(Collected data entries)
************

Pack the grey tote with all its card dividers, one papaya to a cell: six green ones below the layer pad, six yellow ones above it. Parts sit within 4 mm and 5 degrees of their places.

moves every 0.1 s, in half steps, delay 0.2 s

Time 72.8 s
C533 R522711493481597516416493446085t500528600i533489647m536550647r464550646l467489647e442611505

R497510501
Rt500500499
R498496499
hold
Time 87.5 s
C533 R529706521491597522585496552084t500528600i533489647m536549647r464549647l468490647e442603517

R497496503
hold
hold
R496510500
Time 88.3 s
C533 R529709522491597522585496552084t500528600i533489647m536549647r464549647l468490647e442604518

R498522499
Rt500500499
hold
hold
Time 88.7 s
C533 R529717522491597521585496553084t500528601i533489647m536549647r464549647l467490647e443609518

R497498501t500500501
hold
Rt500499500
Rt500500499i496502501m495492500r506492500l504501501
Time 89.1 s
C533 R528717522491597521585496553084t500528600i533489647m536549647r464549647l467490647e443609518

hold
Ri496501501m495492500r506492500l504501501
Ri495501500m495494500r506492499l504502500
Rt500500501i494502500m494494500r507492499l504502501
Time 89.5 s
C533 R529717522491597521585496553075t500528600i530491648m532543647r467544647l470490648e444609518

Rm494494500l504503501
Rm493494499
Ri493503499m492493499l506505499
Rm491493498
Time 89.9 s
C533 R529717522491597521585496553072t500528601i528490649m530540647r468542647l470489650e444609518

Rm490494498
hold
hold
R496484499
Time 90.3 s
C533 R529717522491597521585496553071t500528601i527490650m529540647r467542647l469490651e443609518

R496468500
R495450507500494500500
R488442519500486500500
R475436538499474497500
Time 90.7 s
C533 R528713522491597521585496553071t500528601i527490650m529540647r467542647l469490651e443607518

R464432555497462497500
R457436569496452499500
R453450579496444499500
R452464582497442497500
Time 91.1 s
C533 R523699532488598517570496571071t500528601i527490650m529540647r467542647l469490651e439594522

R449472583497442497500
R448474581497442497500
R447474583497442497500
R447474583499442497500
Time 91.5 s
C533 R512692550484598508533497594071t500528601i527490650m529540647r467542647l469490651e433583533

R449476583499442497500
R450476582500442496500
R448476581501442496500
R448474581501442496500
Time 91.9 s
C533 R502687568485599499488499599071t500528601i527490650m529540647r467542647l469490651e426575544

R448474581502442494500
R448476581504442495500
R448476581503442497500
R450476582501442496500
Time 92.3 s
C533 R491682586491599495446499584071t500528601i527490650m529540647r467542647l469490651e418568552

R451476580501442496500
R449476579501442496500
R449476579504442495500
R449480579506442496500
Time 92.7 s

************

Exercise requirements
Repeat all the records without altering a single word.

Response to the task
Pack the grey tote with all its card dividers, one papaya to a cell: six green ones below the layer pad, six yellow ones above it. Parts sit within 4 mm and 5 degrees of their places.

moves every 0.1 s, in half steps, delay 0.2 s

Time 72.8 s
C533 R522711493481597516416493446085t500528600i533489647m536550647r464550646l467489647e442611505

R497510501
Rt500500499
R498496499
hold
Time 87.5 s
C533 R529706521491597522585496552084t500528600i533489647m536549647r464549647l468490647e442603517

R497496503
hold
hold
R496510500
Time 88.3 s
C533 R529709522491597522585496552084t500528600i533489647m536549647r464549647l468490647e442604518

R498522499
Rt500500499
hold
hold
Time 88.7 s
C533 R529717522491597521585496553084t500528601i533489647m536549647r464549647l467490647e443609518

R497498501t500500501
hold
Rt500499500
Rt500500499i496502501m495492500r506492500l504501501
Time 89.1 s
C533 R528717522491597521585496553084t500528600i533489647m536549647r464549647l467490647e443609518

hold
Ri496501501m495492500r506492500l504501501
Ri495501500m495494500r506492499l504502500
Rt500500501i494502500m494494500r507492499l504502501
Time 89.5 s
C533 R529717522491597521585496553075t500528600i530491648m532543647r467544647l470490648e444609518

Rm494494500l504503501
Rm493494499
Ri493503499m492493499l506505499
Rm491493498
Time 89.9 s
C533 R529717522491597521585496553072t500528601i528490649m530540647r468542647l470489650e444609518

Rm490494498
hold
hold
R496484499
Time 90.3 s
C533 R529717522491597521585496553071t500528601i527490650m529540647r467542647l469490651e443609518

R496468500
R495450507500494500500
R488442519500486500500
R475436538499474497500
Time 90.7 s
C533 R528713522491597521585496553071t500528601i527490650m529540647r467542647l469490651e443607518

R464432555497462497500
R457436569496452499500
R453450579496444499500
R452464582497442497500
Time 91.1 s
C533 R523699532488598517570496571071t500528601i527490650m529540647r467542647l469490651e439594522

R449472583497442497500
R448474581497442497500
R447474583497442497500
R447474583499442497500
Time 91.5 s
C533 R512692550484598508533497594071t500528601i527490650m529540647r467542647l469490651e433583533

R449476583499442497500
R450476582500442496500
R448476581501442496500
R448474581501442496500
Time 91.9 s
C533 R502687568485599499488499599071t500528601i527490650m529540647r467542647l469490651e426575544

R448474581502442494500
R448476581504442495500
R448476581503442497500
R450476582501442496500
Time 92.3 s
C533 R491682586491599495446499584071t500528601i527490650m529540647r467542647l469490651e418568552

R451476580501442496500
R449476579501442496500
R449476579504442495500
R449480579506442496500
Time 92.7 s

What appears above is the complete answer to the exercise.